There Are No Ordinary Children

Kids are colorful in their own ways.

Kids are colorful in their own ways.

What is This Idea About Being Ordinary?

 

Ordinary is a word some kids use to describe themselves.  They wish they had some quality they lack. Yet we also often hear kids of all ages say they want to fit in. Of course, they want to feel they belong.

Some want to be popular and care about appearances. Others want to feel they are in the smart group, the talented group, the funny group. So many feel, however, they are just ordinary and don’t know where they fit in.

But who is ordinary? What child could possibly be ordinary? It’s our job as parents to let each child know from infancy to childhood to adolescence that they are not and never will be ordinary.

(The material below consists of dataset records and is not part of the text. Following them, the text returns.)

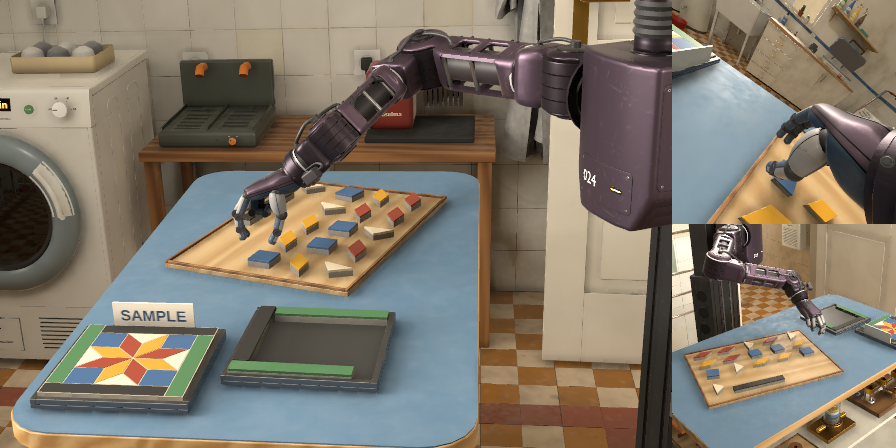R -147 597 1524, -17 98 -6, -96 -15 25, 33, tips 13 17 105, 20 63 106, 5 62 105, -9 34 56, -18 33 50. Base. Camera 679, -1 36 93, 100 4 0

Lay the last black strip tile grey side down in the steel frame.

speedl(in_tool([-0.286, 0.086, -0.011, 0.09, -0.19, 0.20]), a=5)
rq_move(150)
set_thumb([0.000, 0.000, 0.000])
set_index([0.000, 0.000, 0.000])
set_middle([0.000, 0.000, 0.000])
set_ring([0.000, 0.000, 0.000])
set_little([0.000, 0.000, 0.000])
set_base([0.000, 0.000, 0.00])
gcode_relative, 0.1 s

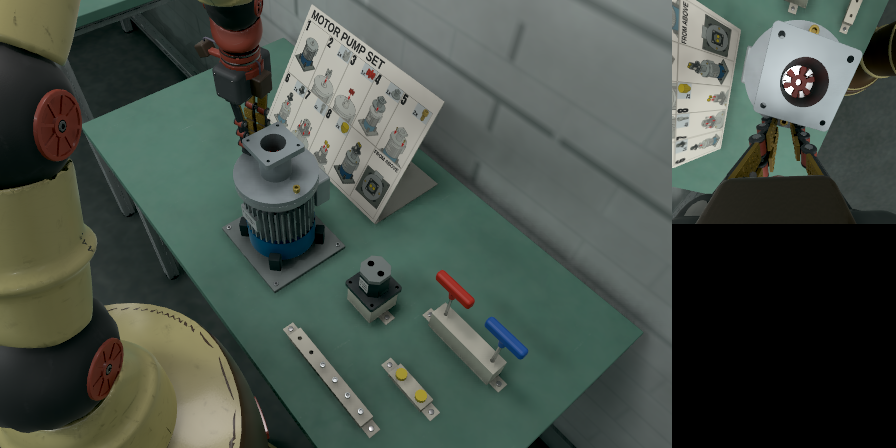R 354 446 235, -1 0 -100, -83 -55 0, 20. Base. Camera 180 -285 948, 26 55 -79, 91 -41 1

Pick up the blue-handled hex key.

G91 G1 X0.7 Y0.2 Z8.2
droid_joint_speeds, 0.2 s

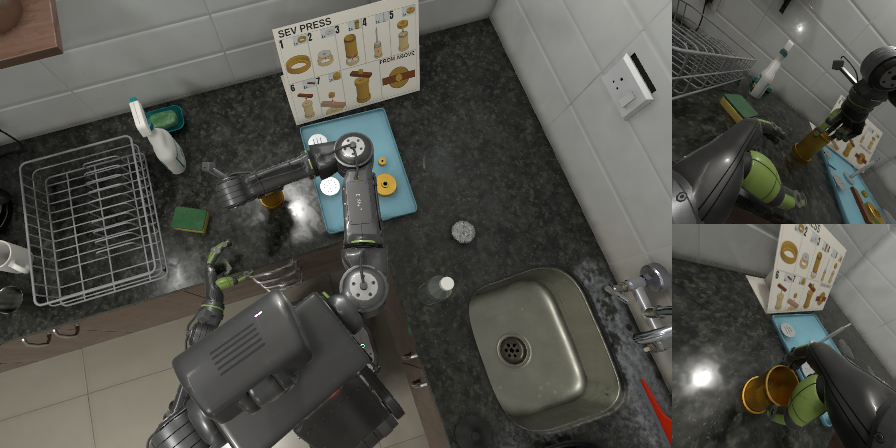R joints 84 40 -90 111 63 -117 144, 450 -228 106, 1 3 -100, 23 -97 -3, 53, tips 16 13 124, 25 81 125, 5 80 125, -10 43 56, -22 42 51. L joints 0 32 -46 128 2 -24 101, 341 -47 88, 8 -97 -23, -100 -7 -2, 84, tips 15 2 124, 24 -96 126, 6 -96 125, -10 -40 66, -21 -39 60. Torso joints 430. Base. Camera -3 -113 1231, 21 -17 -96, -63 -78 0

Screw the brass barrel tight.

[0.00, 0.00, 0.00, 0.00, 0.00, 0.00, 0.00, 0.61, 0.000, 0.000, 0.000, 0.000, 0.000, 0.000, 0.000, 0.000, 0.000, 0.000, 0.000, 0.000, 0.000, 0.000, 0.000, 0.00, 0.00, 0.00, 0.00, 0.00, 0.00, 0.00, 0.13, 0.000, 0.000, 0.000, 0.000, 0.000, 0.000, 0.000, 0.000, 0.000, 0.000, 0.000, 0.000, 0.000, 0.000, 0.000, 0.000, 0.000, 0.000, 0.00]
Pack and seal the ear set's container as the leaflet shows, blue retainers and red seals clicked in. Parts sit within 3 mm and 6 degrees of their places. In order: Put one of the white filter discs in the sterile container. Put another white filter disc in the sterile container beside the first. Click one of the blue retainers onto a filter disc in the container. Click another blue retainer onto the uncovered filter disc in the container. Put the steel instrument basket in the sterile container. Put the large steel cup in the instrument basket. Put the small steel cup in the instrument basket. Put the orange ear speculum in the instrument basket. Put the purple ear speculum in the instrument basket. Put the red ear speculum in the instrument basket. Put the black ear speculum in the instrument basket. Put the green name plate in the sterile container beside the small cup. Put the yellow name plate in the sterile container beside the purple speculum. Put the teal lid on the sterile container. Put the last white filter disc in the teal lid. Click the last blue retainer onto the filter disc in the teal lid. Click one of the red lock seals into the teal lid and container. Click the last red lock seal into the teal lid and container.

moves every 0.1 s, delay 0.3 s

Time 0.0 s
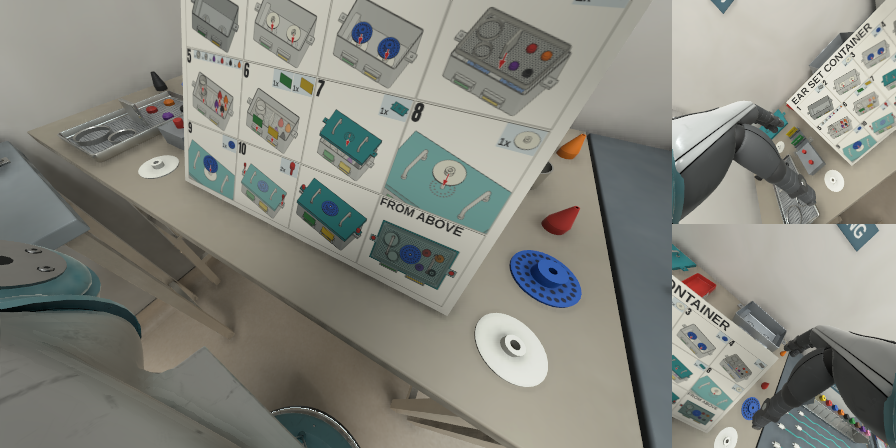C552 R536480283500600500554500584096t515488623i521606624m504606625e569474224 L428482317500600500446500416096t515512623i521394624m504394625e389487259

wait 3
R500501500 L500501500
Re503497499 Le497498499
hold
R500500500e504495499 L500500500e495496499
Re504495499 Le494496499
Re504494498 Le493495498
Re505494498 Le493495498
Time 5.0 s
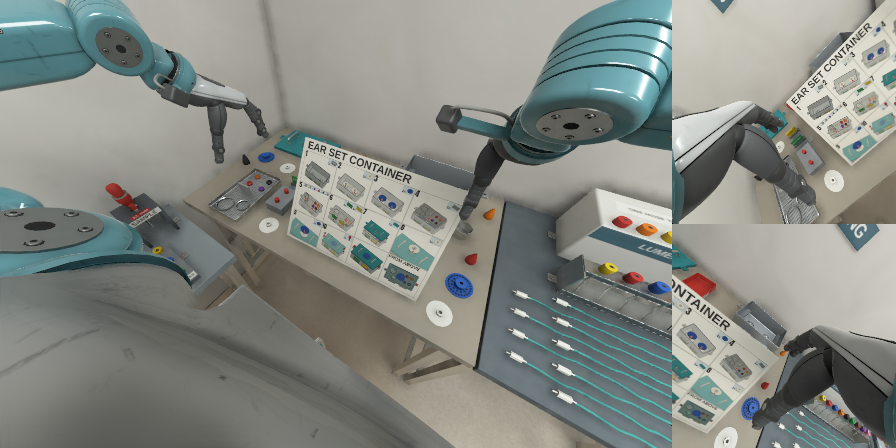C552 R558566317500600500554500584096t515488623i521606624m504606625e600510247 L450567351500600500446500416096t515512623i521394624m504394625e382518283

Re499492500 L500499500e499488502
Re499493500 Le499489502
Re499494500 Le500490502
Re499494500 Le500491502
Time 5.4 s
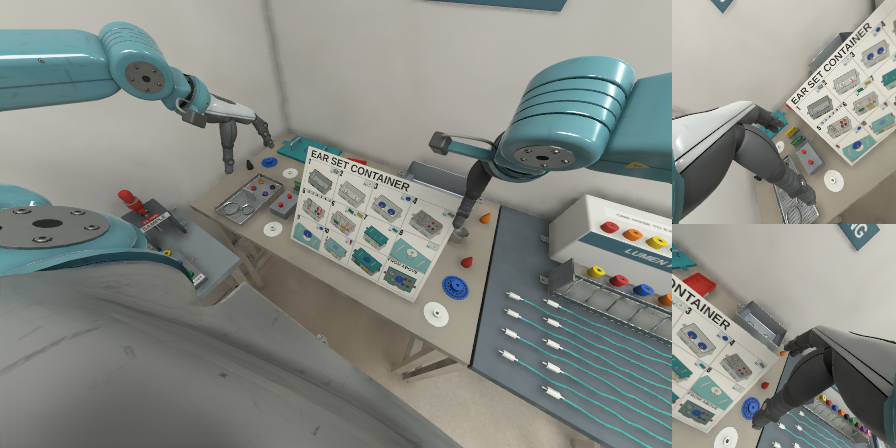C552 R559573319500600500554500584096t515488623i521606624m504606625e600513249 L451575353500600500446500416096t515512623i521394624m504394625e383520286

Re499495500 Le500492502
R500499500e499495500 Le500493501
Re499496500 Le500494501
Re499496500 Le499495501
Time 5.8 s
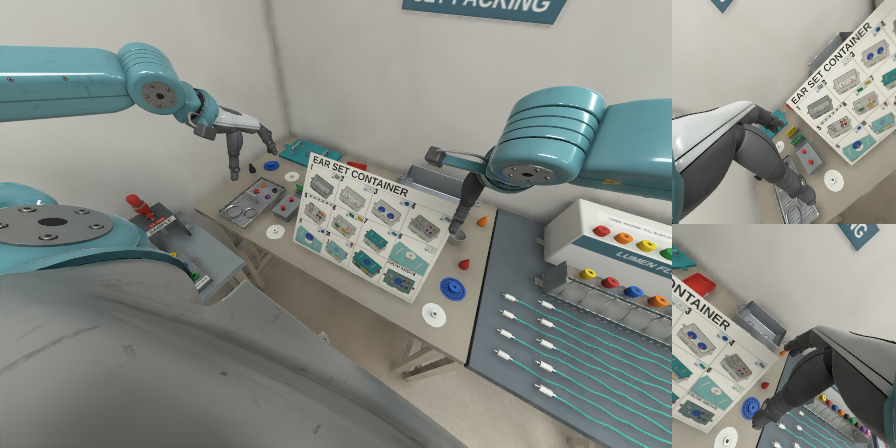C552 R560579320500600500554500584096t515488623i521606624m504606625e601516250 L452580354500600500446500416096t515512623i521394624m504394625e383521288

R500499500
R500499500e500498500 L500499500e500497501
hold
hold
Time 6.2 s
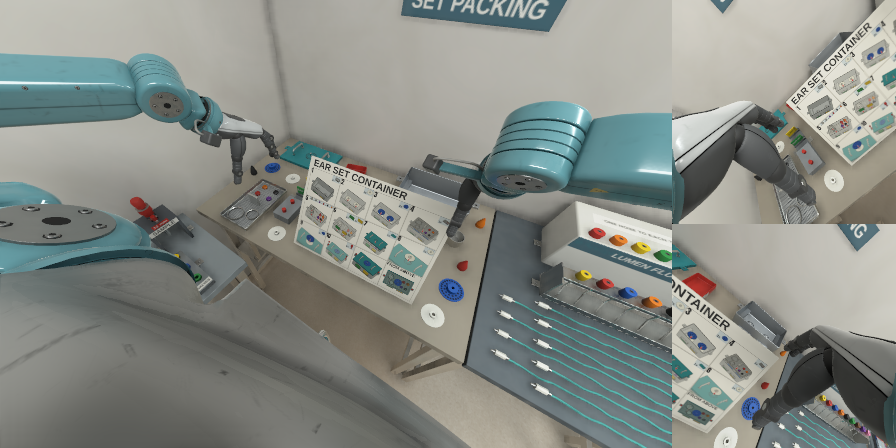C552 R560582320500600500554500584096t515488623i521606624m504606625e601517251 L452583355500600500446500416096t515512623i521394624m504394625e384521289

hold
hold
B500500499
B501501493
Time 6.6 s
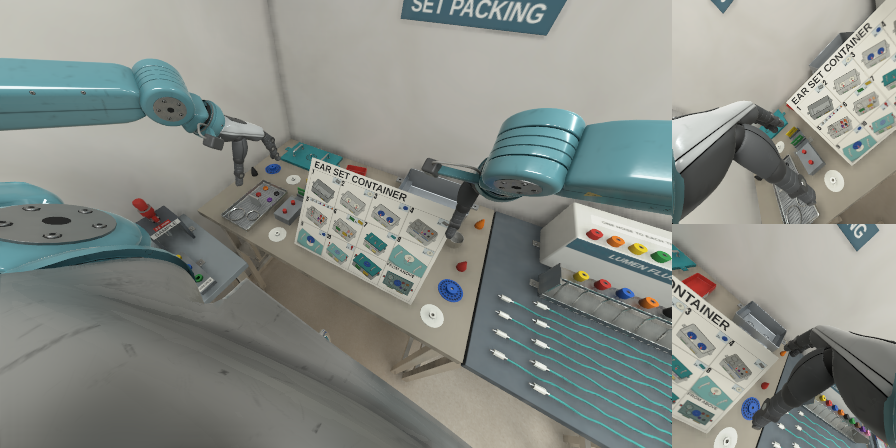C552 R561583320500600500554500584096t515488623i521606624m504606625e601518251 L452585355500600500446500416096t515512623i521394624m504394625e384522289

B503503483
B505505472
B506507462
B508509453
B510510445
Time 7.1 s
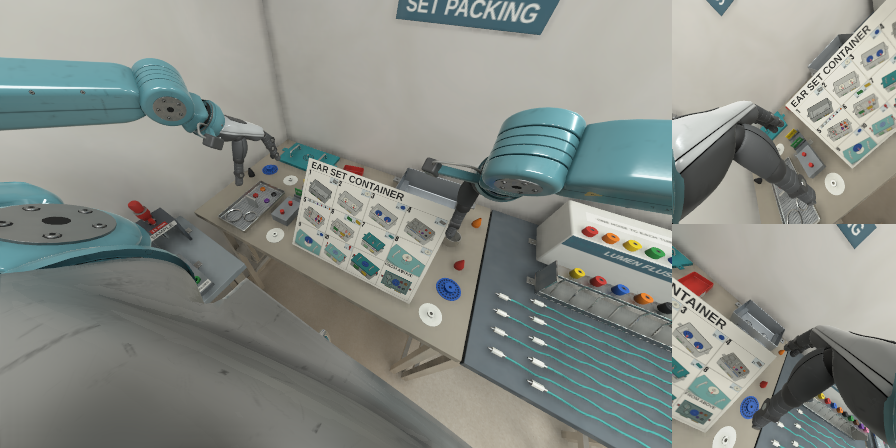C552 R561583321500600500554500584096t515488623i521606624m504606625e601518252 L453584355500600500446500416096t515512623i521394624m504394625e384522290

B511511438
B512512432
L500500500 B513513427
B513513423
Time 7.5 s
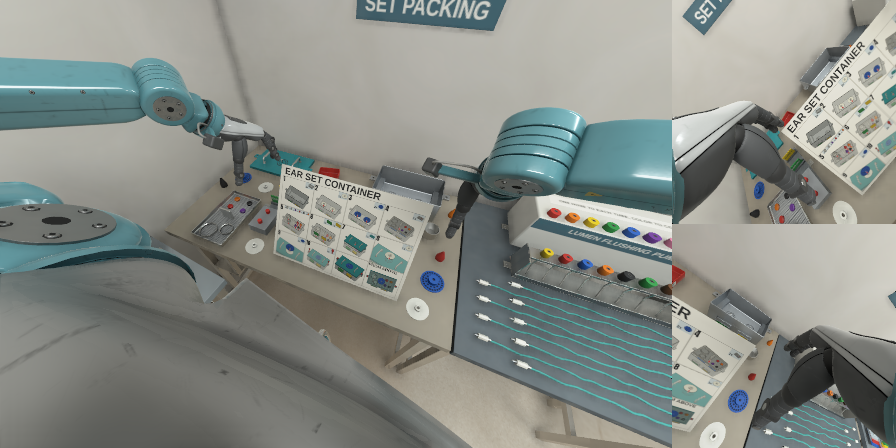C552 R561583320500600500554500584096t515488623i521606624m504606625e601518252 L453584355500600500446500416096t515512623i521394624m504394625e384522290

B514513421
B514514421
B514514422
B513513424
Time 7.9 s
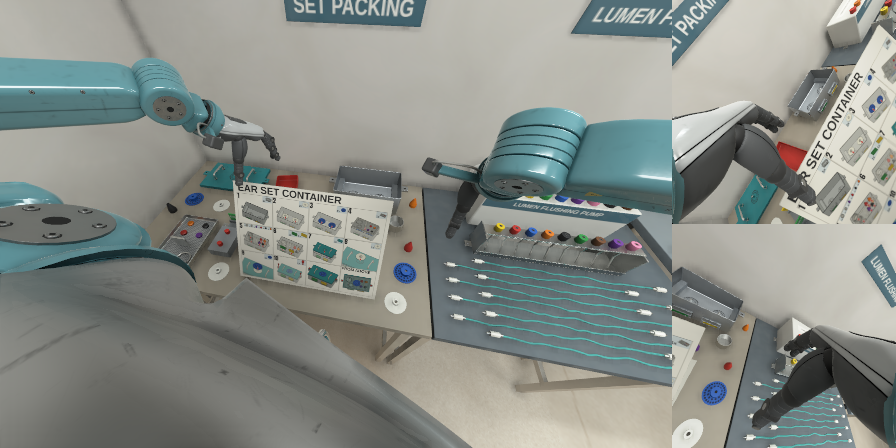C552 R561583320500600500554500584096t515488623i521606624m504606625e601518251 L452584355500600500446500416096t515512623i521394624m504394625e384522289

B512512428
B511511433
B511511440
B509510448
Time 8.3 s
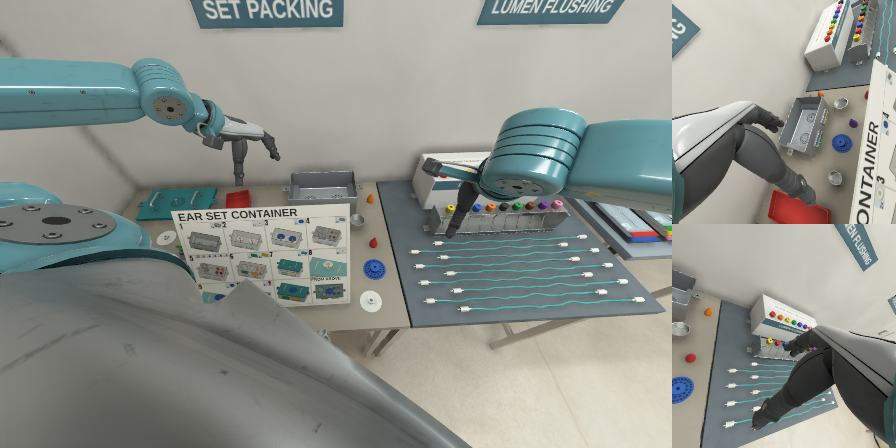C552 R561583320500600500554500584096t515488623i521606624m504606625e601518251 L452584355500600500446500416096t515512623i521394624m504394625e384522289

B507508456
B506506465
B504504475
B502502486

 6 Tips on How to Let Your Child Know

that Different is Great & Self-Defining

Each child deep down feels their differences and needs to know that their differences help define them and make them unique and desirable. We need to find ways to let each child know how their differences matter, are appealing, and special.

 
1. Let your child know that you recognize his special interests and the way he goes about learning and enjoying them. These interests belong to him. He doesn’t have them because they make him fit in with others. He has them because they fit him.

 
2. Let your child know that you like the way she thinks things over. However she goes about making decisions, plans, chooses her particular way that works for her. It may not be the most organized procedure, or maybe it is quite technical, but it’s her way that works for her and you’ve noticed and appreciated it.

 
3. Let your child know that she or he picks out clothes that seem to design her or him. Sometimes she wants to look like everybody else and if that’s her way, then that’s the right choice. Other times, he may want to spark up his individuality and not care what others think. That’s his way of defining himself, experimenting, challenging who he is and that’s the right choice for then.

 

4. Appreciate the way your child speaks. Maybe he has a chatty manner. Maybe she’s curt and direct. Maybe he or she is different in voice tone and facial expression depending on what’s going on. Each child has their own voice not only with the words they choose, but the way they put their sentences together in their own particular rhythm. There’s nothing ordinary about that.

 

5. Point out to your child his or her special strengths. They may show up in aspects of being academic, social, athletic, and creative. Whatever the combination of attributes, they define your child in his or her unique way that certainly isn’t ordinary.

 

6. Maybe your child likes to be surrounded by lots of people some of the time and maybe your child is more of a solitary one at times. There are all kinds of mixtures of friendliness and quietness but each person has their own styles.

If You Know You Have a Unique Sense of Self,

Ordinary Just Doesn’t Exist.

It’s our job as parents to let our kids know that however they are is just fine by us. Most important is that we want to encourage our kids to feel that how they are is fine with them. It’s okay to be your own person and like yourself. Being yourself is a precious gift. Letting our kids know this builds the parent-child bond and makes each child feel loveable and capable.